De los oros celestes del día abierto, o de la vaga cinta rosa en los bajos aleros de cal de la calle, donde muere el sol vacilante de la tarde; de las lumbres del ocaso que prenden las últimas rosas, ni de la tarde grana en la viña del arroyo, ni del arco iris que sale de la iglesia y muere, en una vaga irisación, a nuestro lado.

Ni te inhibiste del olor al nutrido grano limpio que, bajo las frescas estrellas, se amontona en las eras; ni del pan humeante que presta su alma al pueblo, junto con el aliento de los pinos, al mediodía, con el vino que es su corazón generoso; ni de la llama de fragancias hacia el Poniente que emiten las rosas quemadas en la tarde de octubre.

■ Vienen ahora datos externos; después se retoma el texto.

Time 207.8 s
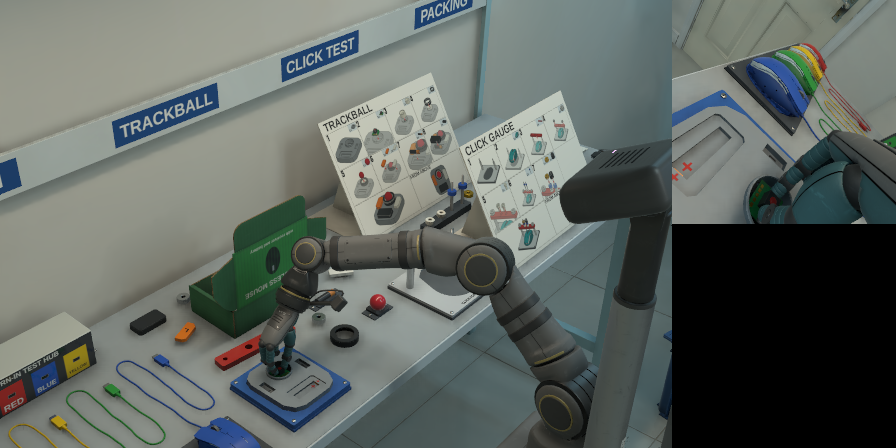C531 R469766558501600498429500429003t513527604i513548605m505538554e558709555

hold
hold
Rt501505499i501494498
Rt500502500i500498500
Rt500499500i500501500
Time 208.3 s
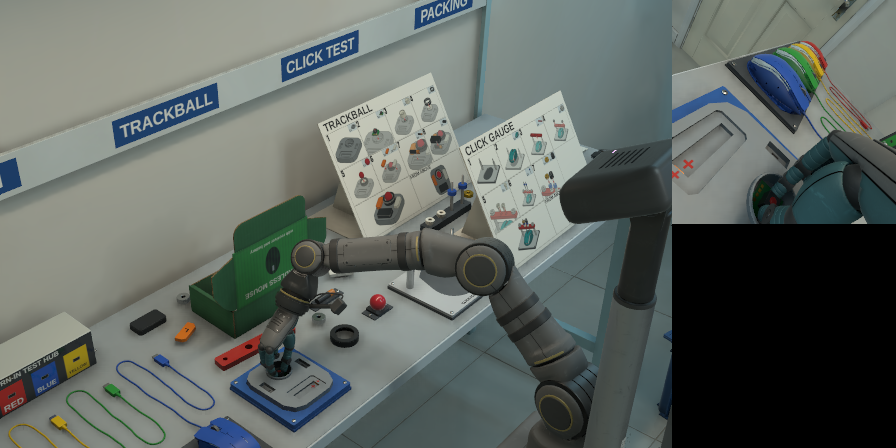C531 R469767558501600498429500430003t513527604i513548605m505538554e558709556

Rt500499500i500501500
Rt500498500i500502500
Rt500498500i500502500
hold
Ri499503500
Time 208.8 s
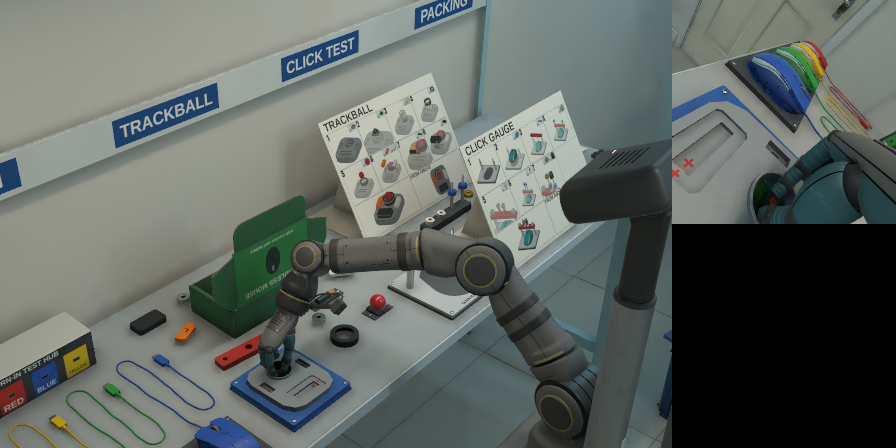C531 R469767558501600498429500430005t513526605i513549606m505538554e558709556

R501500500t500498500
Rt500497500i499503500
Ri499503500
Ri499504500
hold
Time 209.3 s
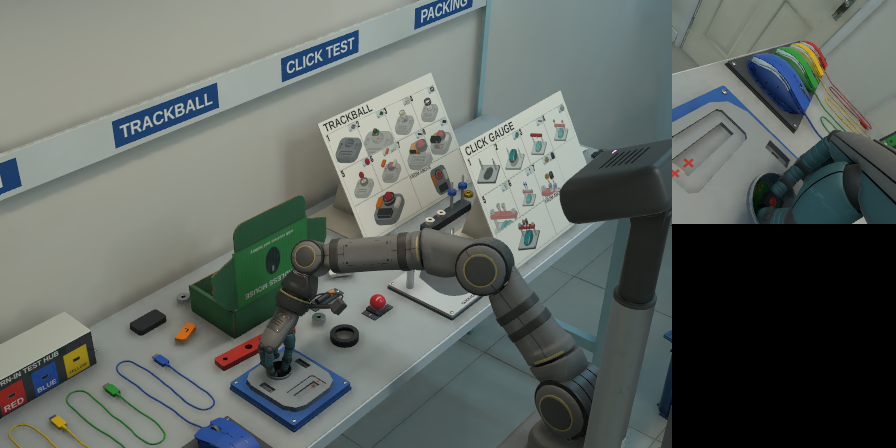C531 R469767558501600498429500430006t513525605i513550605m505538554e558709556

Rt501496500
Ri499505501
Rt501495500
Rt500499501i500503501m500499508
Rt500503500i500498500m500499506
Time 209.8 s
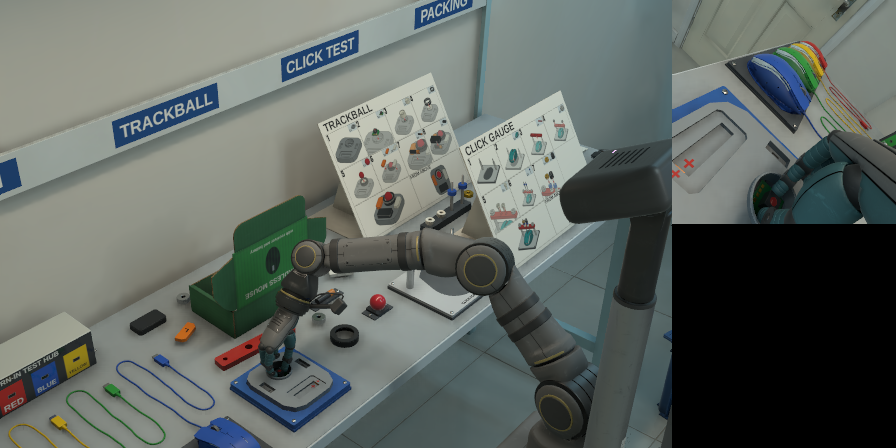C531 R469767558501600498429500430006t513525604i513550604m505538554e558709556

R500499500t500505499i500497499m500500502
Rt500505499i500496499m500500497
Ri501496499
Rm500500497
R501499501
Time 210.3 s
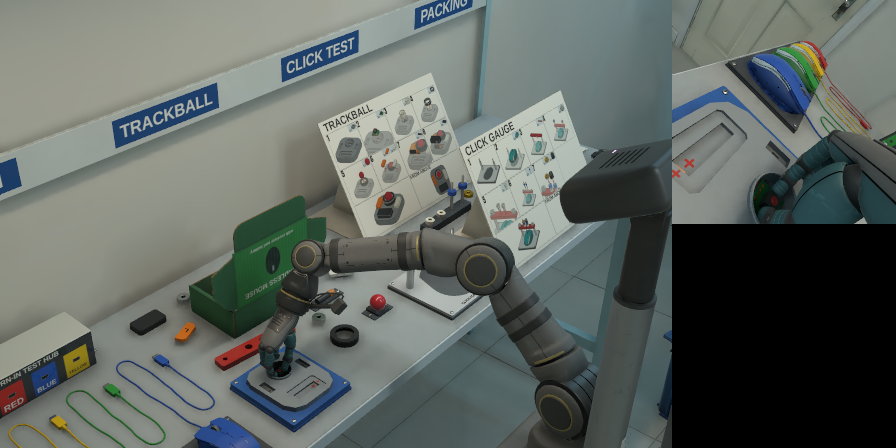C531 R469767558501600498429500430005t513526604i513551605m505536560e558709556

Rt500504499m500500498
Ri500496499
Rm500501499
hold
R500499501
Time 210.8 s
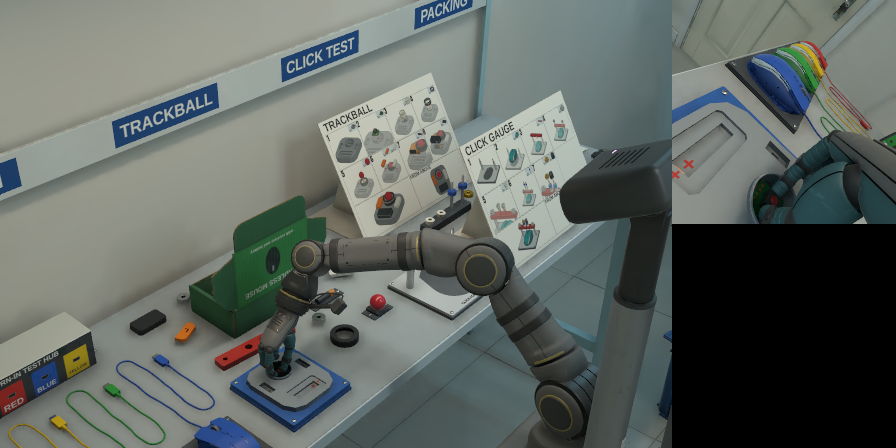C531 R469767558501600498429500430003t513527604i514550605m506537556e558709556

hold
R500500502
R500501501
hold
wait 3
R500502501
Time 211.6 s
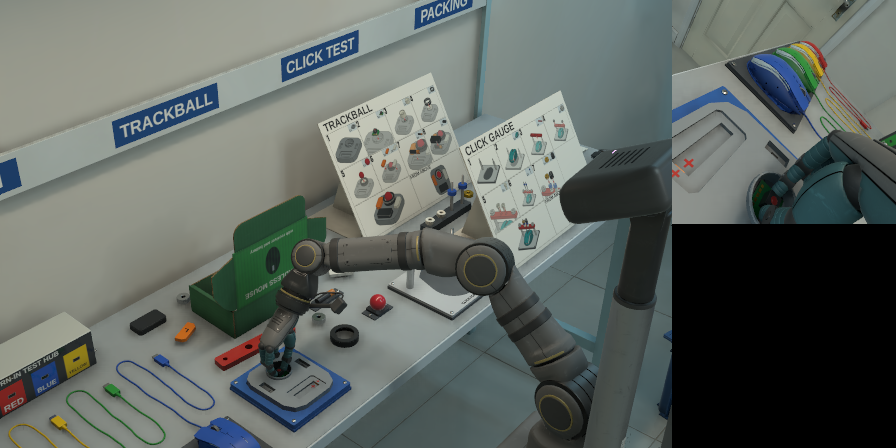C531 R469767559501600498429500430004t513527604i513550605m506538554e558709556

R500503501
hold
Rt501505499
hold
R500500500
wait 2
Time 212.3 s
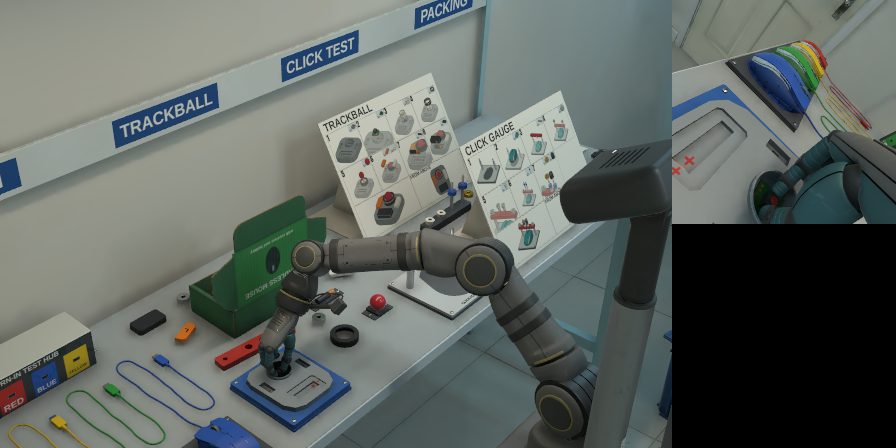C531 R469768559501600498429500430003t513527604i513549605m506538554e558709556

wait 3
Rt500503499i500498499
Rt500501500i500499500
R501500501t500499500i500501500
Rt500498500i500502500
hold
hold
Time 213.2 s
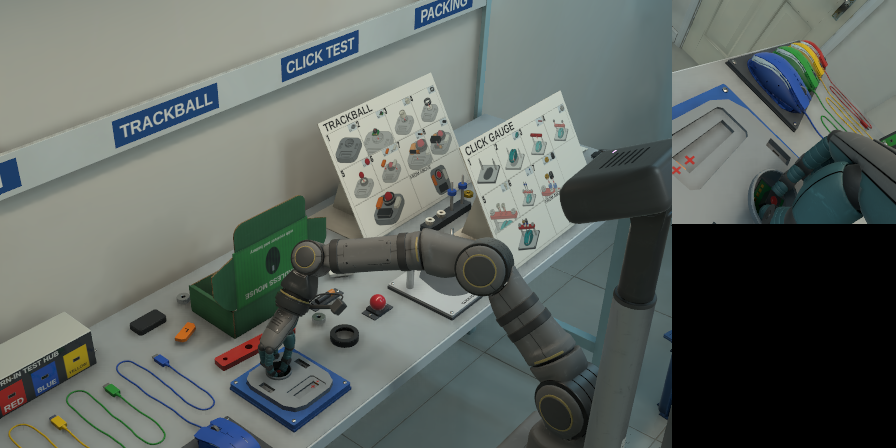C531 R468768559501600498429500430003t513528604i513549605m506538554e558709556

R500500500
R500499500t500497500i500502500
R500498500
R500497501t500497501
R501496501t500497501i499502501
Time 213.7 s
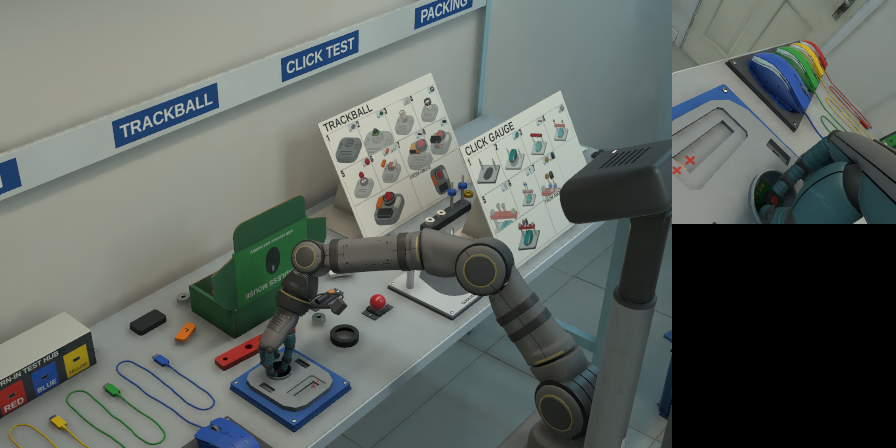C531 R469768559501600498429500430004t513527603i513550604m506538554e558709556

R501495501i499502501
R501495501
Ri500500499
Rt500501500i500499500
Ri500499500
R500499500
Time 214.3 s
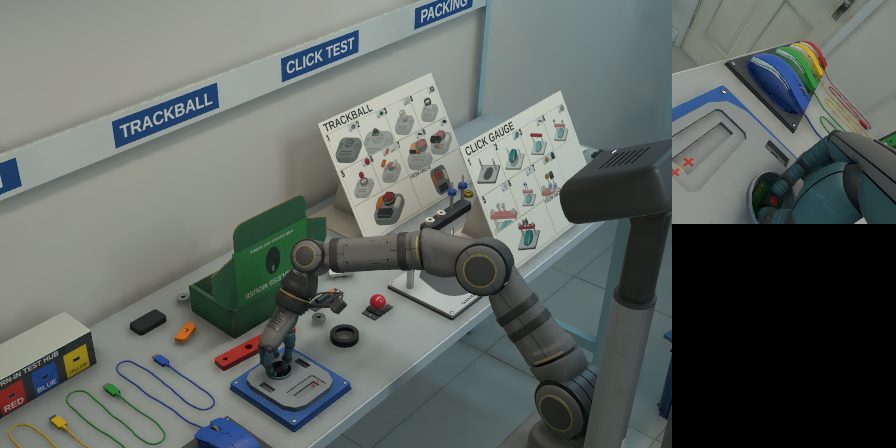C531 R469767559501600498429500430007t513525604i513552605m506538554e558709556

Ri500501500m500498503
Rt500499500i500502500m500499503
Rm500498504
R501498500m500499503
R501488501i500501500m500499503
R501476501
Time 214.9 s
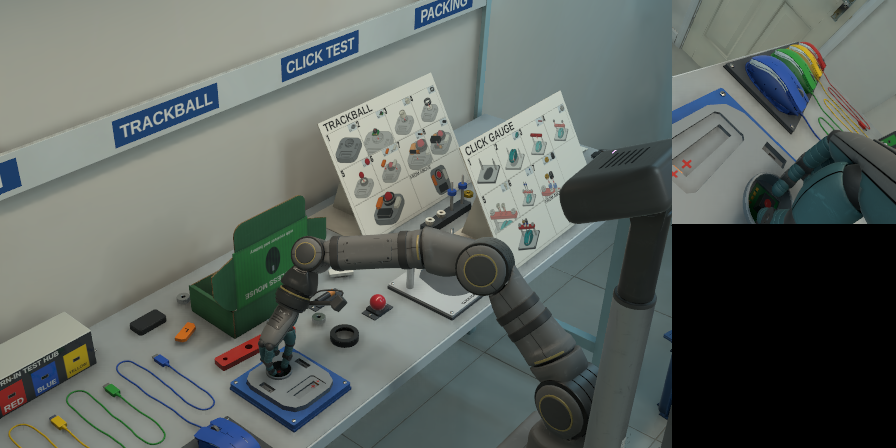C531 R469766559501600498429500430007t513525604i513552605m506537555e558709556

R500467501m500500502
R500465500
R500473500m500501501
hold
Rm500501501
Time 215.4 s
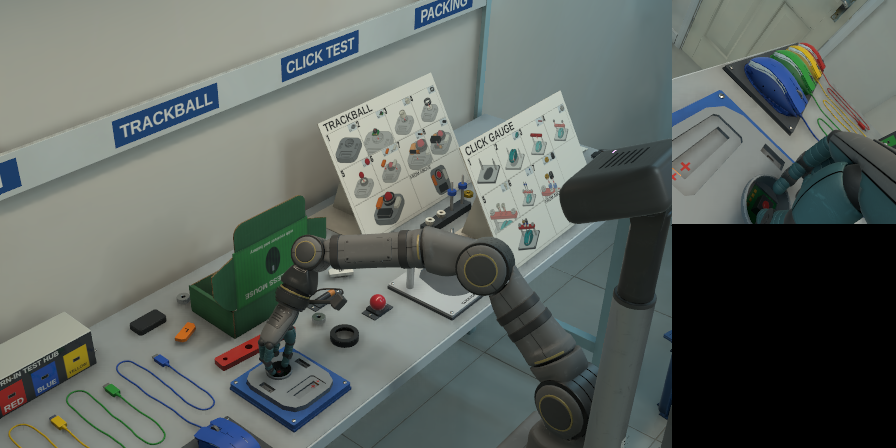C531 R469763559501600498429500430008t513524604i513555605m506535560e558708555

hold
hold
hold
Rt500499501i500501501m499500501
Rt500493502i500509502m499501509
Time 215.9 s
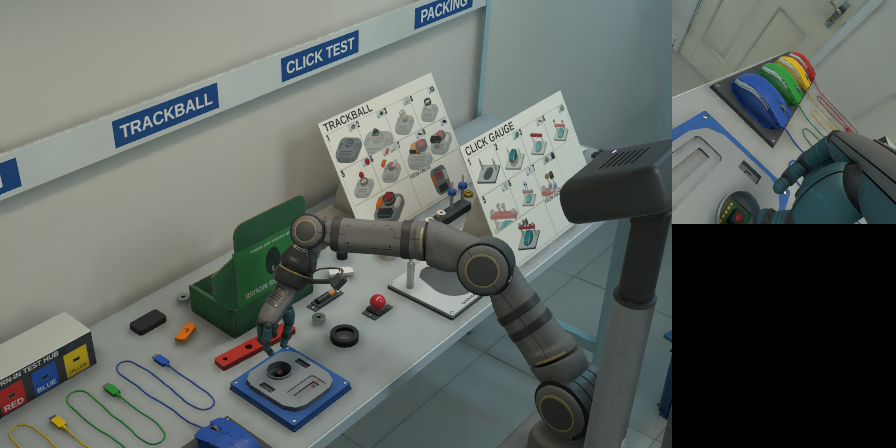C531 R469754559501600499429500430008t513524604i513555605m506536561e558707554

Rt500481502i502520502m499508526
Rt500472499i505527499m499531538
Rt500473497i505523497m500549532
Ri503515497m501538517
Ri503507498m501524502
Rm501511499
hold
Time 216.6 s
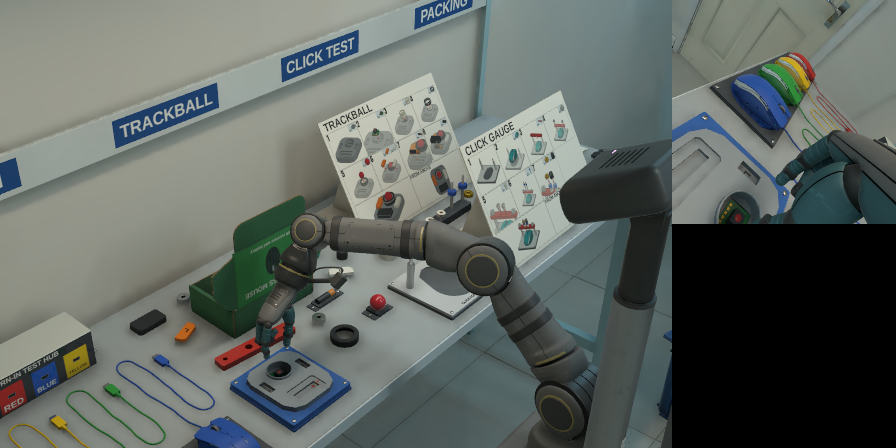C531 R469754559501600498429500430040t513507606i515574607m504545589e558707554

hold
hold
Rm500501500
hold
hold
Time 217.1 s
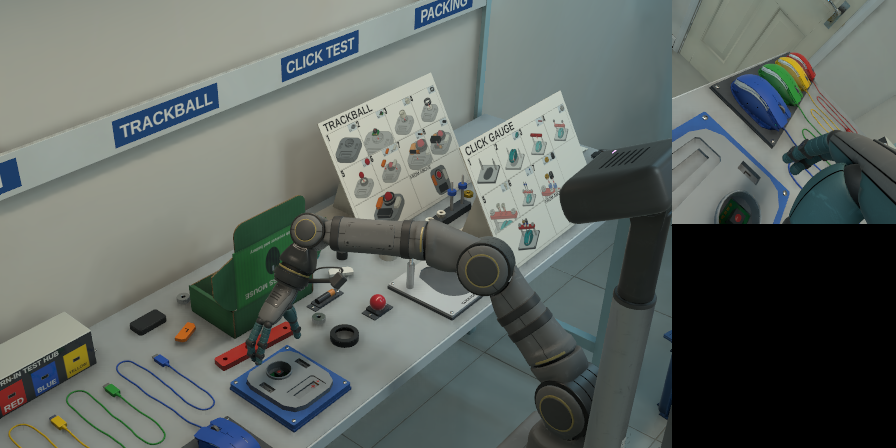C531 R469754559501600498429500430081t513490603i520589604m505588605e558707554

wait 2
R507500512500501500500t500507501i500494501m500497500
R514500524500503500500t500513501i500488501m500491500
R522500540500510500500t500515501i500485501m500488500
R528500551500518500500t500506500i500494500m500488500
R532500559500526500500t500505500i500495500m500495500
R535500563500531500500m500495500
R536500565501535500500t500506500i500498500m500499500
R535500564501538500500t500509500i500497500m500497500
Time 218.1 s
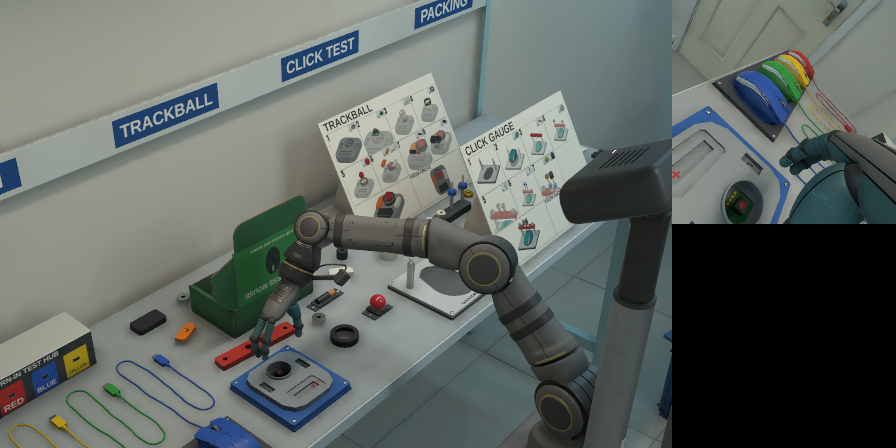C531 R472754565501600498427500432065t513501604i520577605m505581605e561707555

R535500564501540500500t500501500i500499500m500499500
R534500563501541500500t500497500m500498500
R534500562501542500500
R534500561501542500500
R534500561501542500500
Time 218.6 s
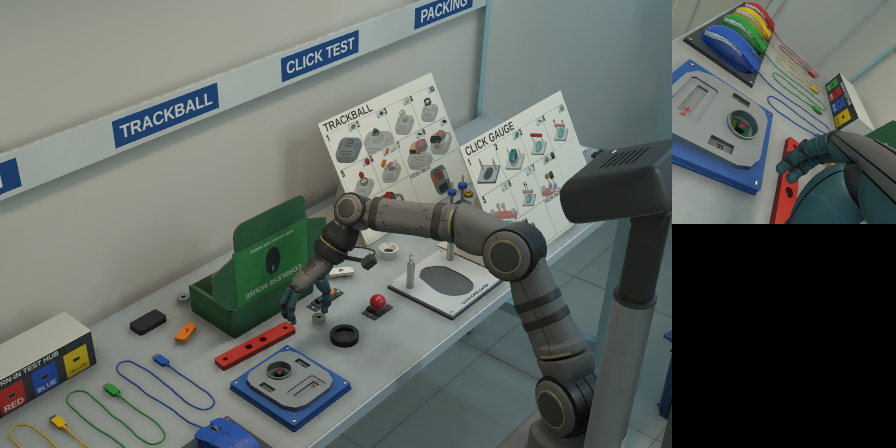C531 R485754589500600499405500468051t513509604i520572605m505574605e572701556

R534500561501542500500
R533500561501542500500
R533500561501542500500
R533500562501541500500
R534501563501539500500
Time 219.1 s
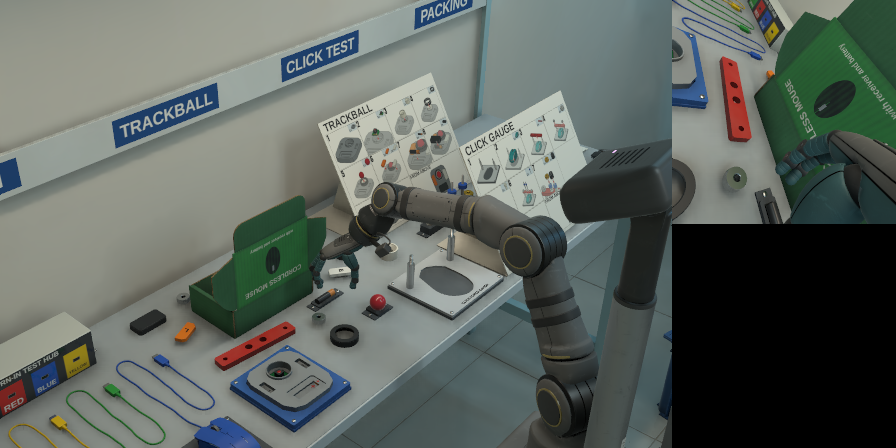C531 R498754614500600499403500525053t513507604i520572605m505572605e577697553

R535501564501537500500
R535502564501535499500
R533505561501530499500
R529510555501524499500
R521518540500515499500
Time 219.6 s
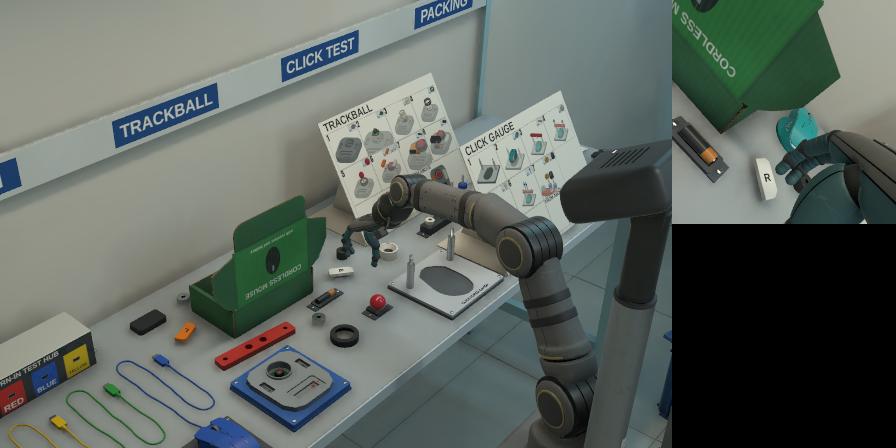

De toda esa marginalidad consustancial a nuestro género, que nos denuncia el poeta universal, y que hoy perdura manifestada de otros modos, porque todo se repite: de Aguedilla, de la tísica, de los niños pobres, de los gitanos, del mendigo portugués, de los niños del casero que no tienen Nacimiento, de Pinito o de los húngaros. Y de las injusticias de todo tiempo y lugar, que te tuvieron a ti también como involuntario protagonista, de una historia que vivió en primera persona tu mentor literario, cuando ya tus facultades te abandonaban para siempre.

Porque nunca te fuiste de Juan Ramón, de su gran elegía andaluza y del Moguer intemporal que nos dibujó en sus páginas, de la que fuera tu ciudad de adopción. Nunca te fuiste, aunque hoy vuelves más vivo que nunca a caballo de la literatura ilustrada, pero también de tu biografía real. A la silla de una antología de ilustraciones que han recreado tu capítulo y agigantado tu figura literaria; y a la grupa de una breve semblanza vital, tan valiosa y aleccionadora, como desconocida, para recordarnos que se cumplen 180 años de tu venida a este mundo. Porque en realidad, Juan Bautista Darbón Díaz, jamás te irás de tu ciudad de adopción mientras perdure el eco tierno de los rebuznos y del trotecillo alegre de Platero.